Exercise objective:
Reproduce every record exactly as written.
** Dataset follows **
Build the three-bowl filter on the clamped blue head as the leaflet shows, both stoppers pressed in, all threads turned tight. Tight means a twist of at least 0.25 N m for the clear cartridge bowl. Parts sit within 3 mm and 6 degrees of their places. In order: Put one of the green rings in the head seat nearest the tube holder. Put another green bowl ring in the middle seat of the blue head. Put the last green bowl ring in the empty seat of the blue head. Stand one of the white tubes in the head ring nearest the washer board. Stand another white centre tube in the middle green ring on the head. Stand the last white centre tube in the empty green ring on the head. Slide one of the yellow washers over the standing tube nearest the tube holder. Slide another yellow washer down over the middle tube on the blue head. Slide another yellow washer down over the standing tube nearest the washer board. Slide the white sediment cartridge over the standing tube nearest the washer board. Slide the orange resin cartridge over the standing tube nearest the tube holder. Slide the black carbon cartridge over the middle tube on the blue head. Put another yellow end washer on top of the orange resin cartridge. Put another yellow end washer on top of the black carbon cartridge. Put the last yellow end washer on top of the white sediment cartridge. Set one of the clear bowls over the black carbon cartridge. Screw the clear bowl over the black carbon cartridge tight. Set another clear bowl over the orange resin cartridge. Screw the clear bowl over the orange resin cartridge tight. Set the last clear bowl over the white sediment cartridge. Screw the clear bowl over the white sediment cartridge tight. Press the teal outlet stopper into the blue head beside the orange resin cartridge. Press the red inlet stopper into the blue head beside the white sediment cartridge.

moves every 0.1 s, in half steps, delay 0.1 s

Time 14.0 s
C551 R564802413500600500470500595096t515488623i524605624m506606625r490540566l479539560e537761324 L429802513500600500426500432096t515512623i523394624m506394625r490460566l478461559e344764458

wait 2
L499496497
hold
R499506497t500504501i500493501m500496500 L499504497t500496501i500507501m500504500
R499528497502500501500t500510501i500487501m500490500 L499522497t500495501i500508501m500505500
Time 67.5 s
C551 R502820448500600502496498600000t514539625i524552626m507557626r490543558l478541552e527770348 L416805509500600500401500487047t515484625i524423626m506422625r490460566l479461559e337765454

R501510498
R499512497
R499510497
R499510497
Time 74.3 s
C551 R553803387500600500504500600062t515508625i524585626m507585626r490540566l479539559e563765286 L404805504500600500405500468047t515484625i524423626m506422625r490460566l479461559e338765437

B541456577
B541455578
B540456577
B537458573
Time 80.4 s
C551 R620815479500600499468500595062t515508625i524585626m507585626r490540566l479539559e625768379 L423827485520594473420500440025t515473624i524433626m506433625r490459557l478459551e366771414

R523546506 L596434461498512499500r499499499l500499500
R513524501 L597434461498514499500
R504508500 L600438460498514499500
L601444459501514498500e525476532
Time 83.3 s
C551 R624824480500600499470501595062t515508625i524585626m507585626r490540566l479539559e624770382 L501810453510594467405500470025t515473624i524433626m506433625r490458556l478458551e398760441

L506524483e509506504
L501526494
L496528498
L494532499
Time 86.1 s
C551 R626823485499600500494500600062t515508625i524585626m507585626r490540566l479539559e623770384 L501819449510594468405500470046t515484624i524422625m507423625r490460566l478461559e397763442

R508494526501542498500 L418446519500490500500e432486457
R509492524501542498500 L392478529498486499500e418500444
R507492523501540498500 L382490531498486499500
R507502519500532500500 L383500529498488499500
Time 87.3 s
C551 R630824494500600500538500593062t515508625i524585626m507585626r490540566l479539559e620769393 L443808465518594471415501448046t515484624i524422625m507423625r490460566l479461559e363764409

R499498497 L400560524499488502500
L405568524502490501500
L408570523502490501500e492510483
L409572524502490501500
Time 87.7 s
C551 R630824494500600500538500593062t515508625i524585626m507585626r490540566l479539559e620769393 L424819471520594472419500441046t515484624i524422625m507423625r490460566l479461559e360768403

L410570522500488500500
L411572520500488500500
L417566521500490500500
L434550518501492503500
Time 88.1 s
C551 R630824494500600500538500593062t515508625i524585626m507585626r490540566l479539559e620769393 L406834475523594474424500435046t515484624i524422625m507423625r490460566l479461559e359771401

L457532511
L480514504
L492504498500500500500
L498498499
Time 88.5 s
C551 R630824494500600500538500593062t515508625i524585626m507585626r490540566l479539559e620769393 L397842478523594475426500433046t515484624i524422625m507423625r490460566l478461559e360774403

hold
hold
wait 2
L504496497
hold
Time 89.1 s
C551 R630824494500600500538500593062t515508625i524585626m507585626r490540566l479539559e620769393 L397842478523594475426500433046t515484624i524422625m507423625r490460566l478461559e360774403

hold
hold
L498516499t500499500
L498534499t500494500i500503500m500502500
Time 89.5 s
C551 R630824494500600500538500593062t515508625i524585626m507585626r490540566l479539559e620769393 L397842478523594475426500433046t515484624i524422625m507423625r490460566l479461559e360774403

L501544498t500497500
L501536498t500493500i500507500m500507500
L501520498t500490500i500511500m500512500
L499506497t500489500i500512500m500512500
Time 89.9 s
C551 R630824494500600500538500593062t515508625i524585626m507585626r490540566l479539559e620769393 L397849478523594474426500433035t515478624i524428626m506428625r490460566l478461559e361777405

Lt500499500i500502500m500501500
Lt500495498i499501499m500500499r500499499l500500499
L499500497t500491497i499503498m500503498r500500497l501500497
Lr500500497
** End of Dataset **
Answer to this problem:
Build the three-bowl filter on the clamped blue head as the leaflet shows, both stoppers pressed in, all threads turned tight. Tight means a twist of at least 0.25 N m for the clear cartridge bowl. Parts sit within 3 mm and 6 degrees of their places. In order: Put one of the green rings in the head seat nearest the tube holder. Put another green bowl ring in the middle seat of the blue head. Put the last green bowl ring in the empty seat of the blue head. Stand one of the white tubes in the head ring nearest the washer board. Stand another white centre tube in the middle green ring on the head. Stand the last white centre tube in the empty green ring on the head. Slide one of the yellow washers over the standing tube nearest the tube holder. Slide another yellow washer down over the middle tube on the blue head. Slide another yellow washer down over the standing tube nearest the washer board. Slide the white sediment cartridge over the standing tube nearest the washer board. Slide the orange resin cartridge over the standing tube nearest the tube holder. Slide the black carbon cartridge over the middle tube on the blue head. Put another yellow end washer on top of the orange resin cartridge. Put another yellow end washer on top of the black carbon cartridge. Put the last yellow end washer on top of the white sediment cartridge. Set one of the clear bowls over the black carbon cartridge. Screw the clear bowl over the black carbon cartridge tight. Set another clear bowl over the orange resin cartridge. Screw the clear bowl over the orange resin cartridge tight. Set the last clear bowl over the white sediment cartridge. Screw the clear bowl over the white sediment cartridge tight. Press the teal outlet stopper into the blue head beside the orange resin cartridge. Press the red inlet stopper into the blue head beside the white sediment cartridge.

moves every 0.1 s, in half steps, delay 0.1 s

Time 14.0 s
C551 R564802413500600500470500595096t515488623i524605624m506606625r490540566l479539560e537761324 L429802513500600500426500432096t515512623i523394624m506394625r490460566l478461559e344764458

wait 2
L499496497
hold
R499506497t500504501i500493501m500496500 L499504497t500496501i500507501m500504500
R499528497502500501500t500510501i500487501m500490500 L499522497t500495501i500508501m500505500
Time 67.5 s
C551 R502820448500600502496498600000t514539625i524552626m507557626r490543558l478541552e527770348 L416805509500600500401500487047t515484625i524423626m506422625r490460566l479461559e337765454

R501510498
R499512497
R499510497
R499510497
Time 74.3 s
C551 R553803387500600500504500600062t515508625i524585626m507585626r490540566l479539559e563765286 L404805504500600500405500468047t515484625i524423626m506422625r490460566l479461559e338765437

B541456577
B541455578
B540456577
B537458573
Time 80.4 s
C551 R620815479500600499468500595062t515508625i524585626m507585626r490540566l479539559e625768379 L423827485520594473420500440025t515473624i524433626m506433625r490459557l478459551e366771414

R523546506 L596434461498512499500r499499499l500499500
R513524501 L597434461498514499500
R504508500 L600438460498514499500
L601444459501514498500e525476532
Time 83.3 s
C551 R624824480500600499470501595062t515508625i524585626m507585626r490540566l479539559e624770382 L501810453510594467405500470025t515473624i524433626m506433625r490458556l478458551e398760441

L506524483e509506504
L501526494
L496528498
L494532499
Time 86.1 s
C551 R626823485499600500494500600062t515508625i524585626m507585626r490540566l479539559e623770384 L501819449510594468405500470046t515484624i524422625m507423625r490460566l478461559e397763442

R508494526501542498500 L418446519500490500500e432486457
R509492524501542498500 L392478529498486499500e418500444
R507492523501540498500 L382490531498486499500
R507502519500532500500 L383500529498488499500
Time 87.3 s
C551 R630824494500600500538500593062t515508625i524585626m507585626r490540566l479539559e620769393 L443808465518594471415501448046t515484624i524422625m507423625r490460566l479461559e363764409

R499498497 L400560524499488502500
L405568524502490501500
L408570523502490501500e492510483
L409572524502490501500
Time 87.7 s
C551 R630824494500600500538500593062t515508625i524585626m507585626r490540566l479539559e620769393 L424819471520594472419500441046t515484624i524422625m507423625r490460566l479461559e360768403

L410570522500488500500
L411572520500488500500
L417566521500490500500
L434550518501492503500
Time 88.1 s
C551 R630824494500600500538500593062t515508625i524585626m507585626r490540566l479539559e620769393 L406834475523594474424500435046t515484624i524422625m507423625r490460566l479461559e359771401

L457532511
L480514504
L492504498500500500500
L498498499
Time 88.5 s
C551 R630824494500600500538500593062t515508625i524585626m507585626r490540566l479539559e620769393 L397842478523594475426500433046t515484624i524422625m507423625r490460566l478461559e360774403

hold
hold
wait 2
L504496497
hold
Time 89.1 s
C551 R630824494500600500538500593062t515508625i524585626m507585626r490540566l479539559e620769393 L397842478523594475426500433046t515484624i524422625m507423625r490460566l478461559e360774403

hold
hold
L498516499t500499500
L498534499t500494500i500503500m500502500
Time 89.5 s
C551 R630824494500600500538500593062t515508625i524585626m507585626r490540566l479539559e620769393 L397842478523594475426500433046t515484624i524422625m507423625r490460566l479461559e360774403

L501544498t500497500
L501536498t500493500i500507500m500507500
L501520498t500490500i500511500m500512500
L499506497t500489500i500512500m500512500
Time 89.9 s
C551 R630824494500600500538500593062t515508625i524585626m507585626r490540566l479539559e620769393 L397849478523594474426500433035t515478624i524428626m506428625r490460566l478461559e361777405

Lt500499500i500502500m500501500
Lt500495498i499501499m500500499r500499499l500500499
L499500497t500491497i499503498m500503498r500500497l501500497
Lr500500497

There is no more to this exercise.